Целую неделю Роха сидела за колодкой и с остервенением колошматила по ней молотком, словно вымещая накопившуюся обиду на свою незавидную долю. Больной Довид с кровати хрипло подсказывал ей, какую обувь в первую очередь надо чинить, а какая пусть дожидается его выздоровления.

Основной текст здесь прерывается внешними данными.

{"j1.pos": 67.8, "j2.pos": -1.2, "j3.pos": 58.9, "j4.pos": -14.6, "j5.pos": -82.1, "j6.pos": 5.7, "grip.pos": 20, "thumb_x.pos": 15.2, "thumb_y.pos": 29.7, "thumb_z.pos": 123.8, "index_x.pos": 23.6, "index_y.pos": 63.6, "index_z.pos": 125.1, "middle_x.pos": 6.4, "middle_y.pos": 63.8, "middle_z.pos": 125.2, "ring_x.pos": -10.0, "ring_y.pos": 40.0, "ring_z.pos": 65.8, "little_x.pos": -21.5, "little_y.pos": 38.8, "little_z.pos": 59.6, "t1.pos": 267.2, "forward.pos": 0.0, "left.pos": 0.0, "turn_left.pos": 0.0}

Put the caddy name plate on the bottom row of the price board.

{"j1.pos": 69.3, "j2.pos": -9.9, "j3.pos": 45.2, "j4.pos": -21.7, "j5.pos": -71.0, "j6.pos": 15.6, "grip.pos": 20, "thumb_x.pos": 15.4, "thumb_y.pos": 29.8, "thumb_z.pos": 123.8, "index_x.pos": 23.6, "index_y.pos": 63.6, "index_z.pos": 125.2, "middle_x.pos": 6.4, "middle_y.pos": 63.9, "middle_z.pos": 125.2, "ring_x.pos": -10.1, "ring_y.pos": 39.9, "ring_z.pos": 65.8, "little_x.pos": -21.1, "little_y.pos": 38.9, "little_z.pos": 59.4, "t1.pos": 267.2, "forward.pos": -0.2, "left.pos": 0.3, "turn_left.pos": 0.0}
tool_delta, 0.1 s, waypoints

— Начни с набоек на ботинках ксендза… Я обещал его экономке пани Магдалене, что в понедельник будут готовы… У самой колодки кирзовые сапоги балагулы Шварцмана, который клянётся, что у него уже в люльке был тридцать шестой размер, а сейчас — сорок седьмой. Врёт, конечно. Правда, такой огромной клешни я в нашем местечке ни у кого не видел. Но уж не сорок седьмой! Его послушать, так у него всё большое — снизу доверху.
Довид хихикнул.
— Похабник ты, сквернослов несчастный! Я сама без твоих советов разберусь. Не слепая. А ты поменьше болтай. Лежи и выздоравливай. Раскукарекался, видишь ли…
Не переставая восхищаться сапожничьим умением свекрови, Хенка всё-таки старалась не попадаться ей на глаза и, по возможности, держаться подальше от колодки. Она то вертелась на крохотной кухоньке, то спускалась за картошкой в погреб, то выходила во двор, где подкармливала немногочисленную домашнюю живность — красавца петуха с гусарской выправкой и трёх обольстительных хохлаток, которые и в будни, и в праздники регулярно, как по расписанию, несли крупные, в желтизну, яйца.
Управившись с приготовлением пищи и уборкой в доме больного свёкра, Хенка отправлялась к смятенной Этель, которая жила в ожидании команды из Парижа складывать чемоданы и готовиться с немощным реб Ешуа и Рафаэлем в дальнюю дорогу. Домой, к Шлеймке, Хенка возвращалась поздним вечером, чтобы ни свет ни заря снова через всё сонное местечко бежать на Рыбацкую улицу.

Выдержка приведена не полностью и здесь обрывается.